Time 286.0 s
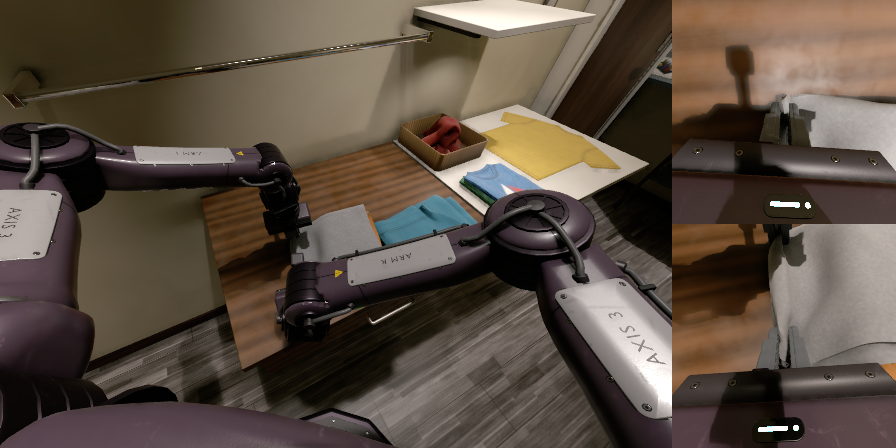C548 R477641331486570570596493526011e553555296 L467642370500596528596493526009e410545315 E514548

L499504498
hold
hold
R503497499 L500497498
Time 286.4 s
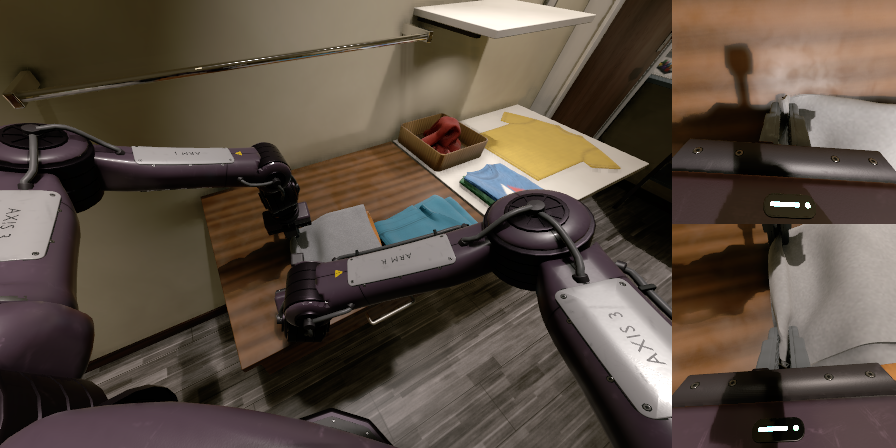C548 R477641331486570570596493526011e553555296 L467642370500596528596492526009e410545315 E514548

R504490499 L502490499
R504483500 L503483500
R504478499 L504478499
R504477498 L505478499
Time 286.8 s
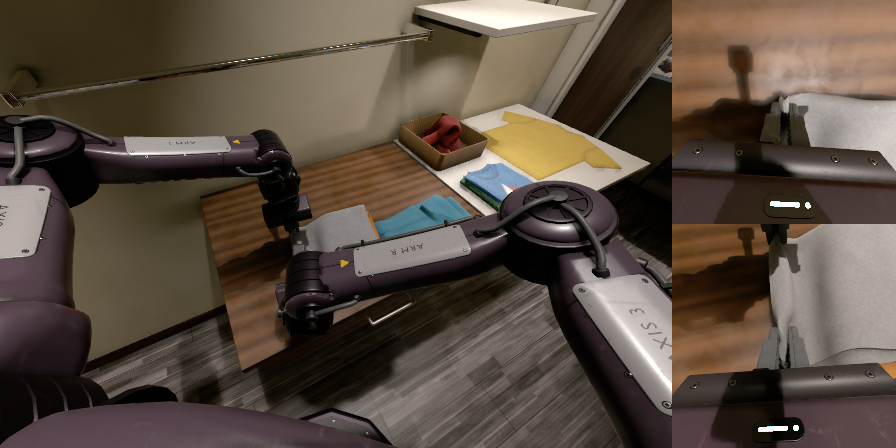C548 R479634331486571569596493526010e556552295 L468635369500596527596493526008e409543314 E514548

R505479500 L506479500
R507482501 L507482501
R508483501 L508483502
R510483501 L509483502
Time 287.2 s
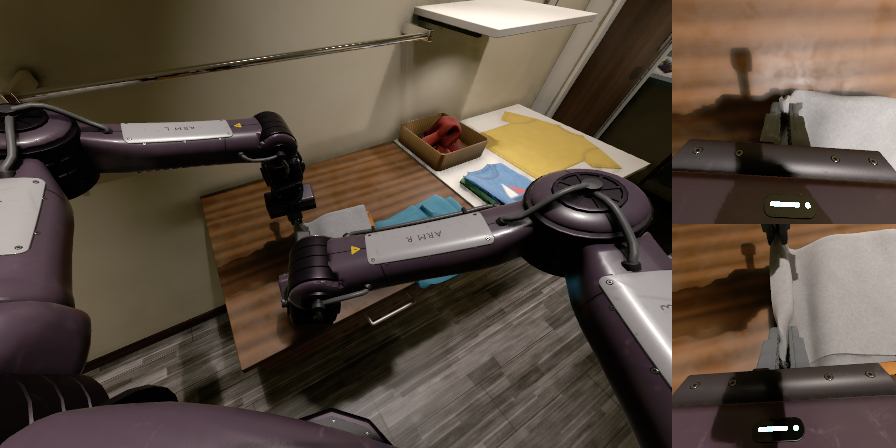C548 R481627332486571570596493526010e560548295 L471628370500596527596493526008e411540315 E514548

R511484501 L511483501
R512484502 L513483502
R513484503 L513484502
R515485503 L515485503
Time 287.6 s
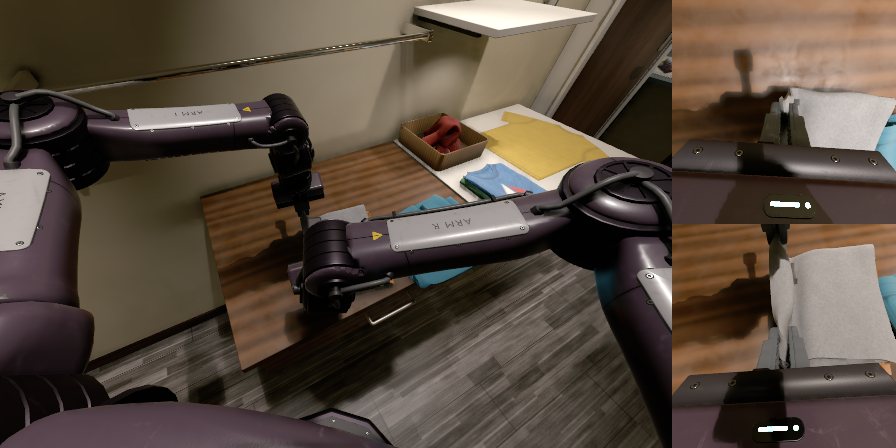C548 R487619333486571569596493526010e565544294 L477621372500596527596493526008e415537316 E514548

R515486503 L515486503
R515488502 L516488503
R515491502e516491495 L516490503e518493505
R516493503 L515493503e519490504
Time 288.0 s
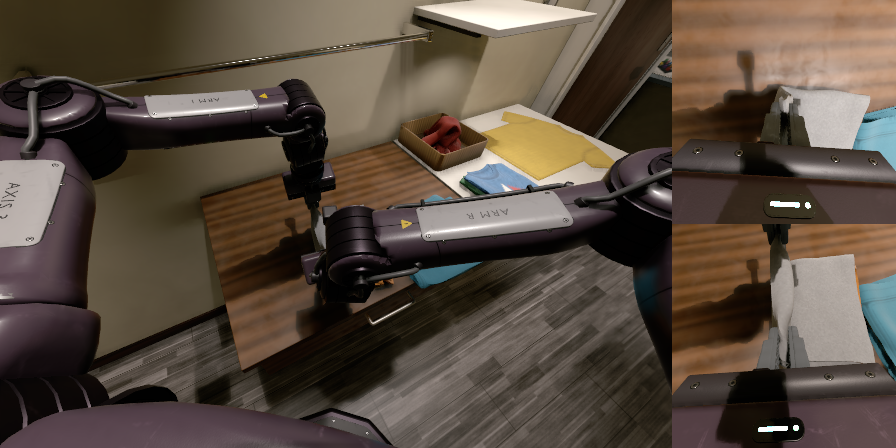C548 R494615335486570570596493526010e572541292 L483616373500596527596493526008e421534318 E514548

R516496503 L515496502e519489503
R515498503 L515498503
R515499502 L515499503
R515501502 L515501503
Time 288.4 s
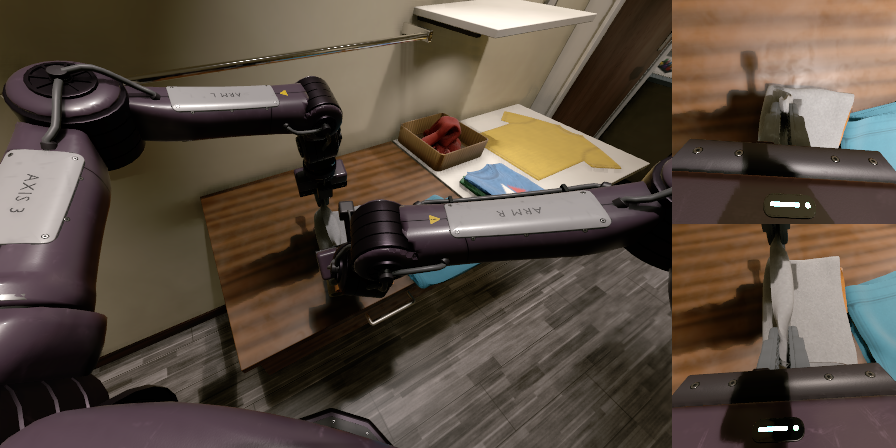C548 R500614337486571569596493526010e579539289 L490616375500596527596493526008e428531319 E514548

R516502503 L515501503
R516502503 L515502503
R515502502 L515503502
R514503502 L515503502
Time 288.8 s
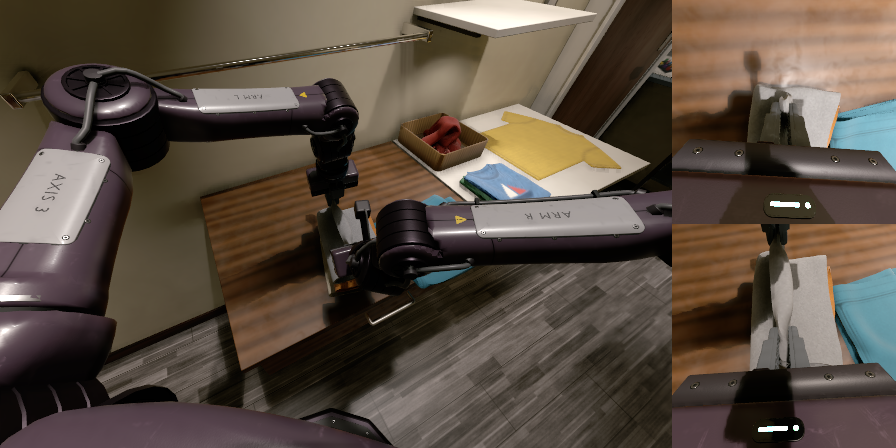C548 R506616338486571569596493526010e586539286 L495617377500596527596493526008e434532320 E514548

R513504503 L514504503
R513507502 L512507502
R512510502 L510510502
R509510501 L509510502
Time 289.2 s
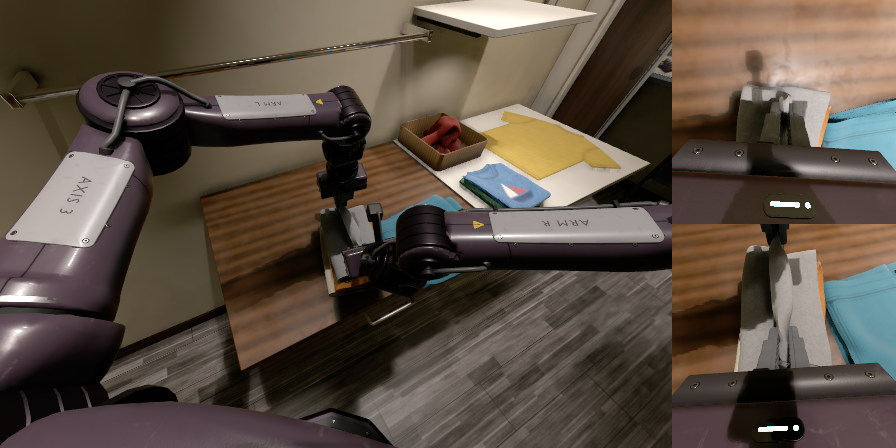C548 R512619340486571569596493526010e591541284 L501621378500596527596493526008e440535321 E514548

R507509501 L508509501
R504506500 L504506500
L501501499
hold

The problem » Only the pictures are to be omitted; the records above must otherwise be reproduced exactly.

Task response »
Time 286.0 s
C548 R477641331486570570596493526011e553555296 L467642370500596528596493526009e410545315 E514548

L499504498
hold
hold
R503497499 L500497498
Time 286.4 s
C548 R477641331486570570596493526011e553555296 L467642370500596528596492526009e410545315 E514548

R504490499 L502490499
R504483500 L503483500
R504478499 L504478499
R504477498 L505478499
Time 286.8 s
C548 R479634331486571569596493526010e556552295 L468635369500596527596493526008e409543314 E514548

R505479500 L506479500
R507482501 L507482501
R508483501 L508483502
R510483501 L509483502
Time 287.2 s
C548 R481627332486571570596493526010e560548295 L471628370500596527596493526008e411540315 E514548

R511484501 L511483501
R512484502 L513483502
R513484503 L513484502
R515485503 L515485503
Time 287.6 s
C548 R487619333486571569596493526010e565544294 L477621372500596527596493526008e415537316 E514548

R515486503 L515486503
R515488502 L516488503
R515491502e516491495 L516490503e518493505
R516493503 L515493503e519490504
Time 288.0 s
C548 R494615335486570570596493526010e572541292 L483616373500596527596493526008e421534318 E514548

R516496503 L515496502e519489503
R515498503 L515498503
R515499502 L515499503
R515501502 L515501503
Time 288.4 s
C548 R500614337486571569596493526010e579539289 L490616375500596527596493526008e428531319 E514548

R516502503 L515501503
R516502503 L515502503
R515502502 L515503502
R514503502 L515503502
Time 288.8 s
C548 R506616338486571569596493526010e586539286 L495617377500596527596493526008e434532320 E514548

R513504503 L514504503
R513507502 L512507502
R512510502 L510510502
R509510501 L509510502
Time 289.2 s
C548 R512619340486571569596493526010e591541284 L501621378500596527596493526008e440535321 E514548

R507509501 L508509501
R504506500 L504506500
L501501499
hold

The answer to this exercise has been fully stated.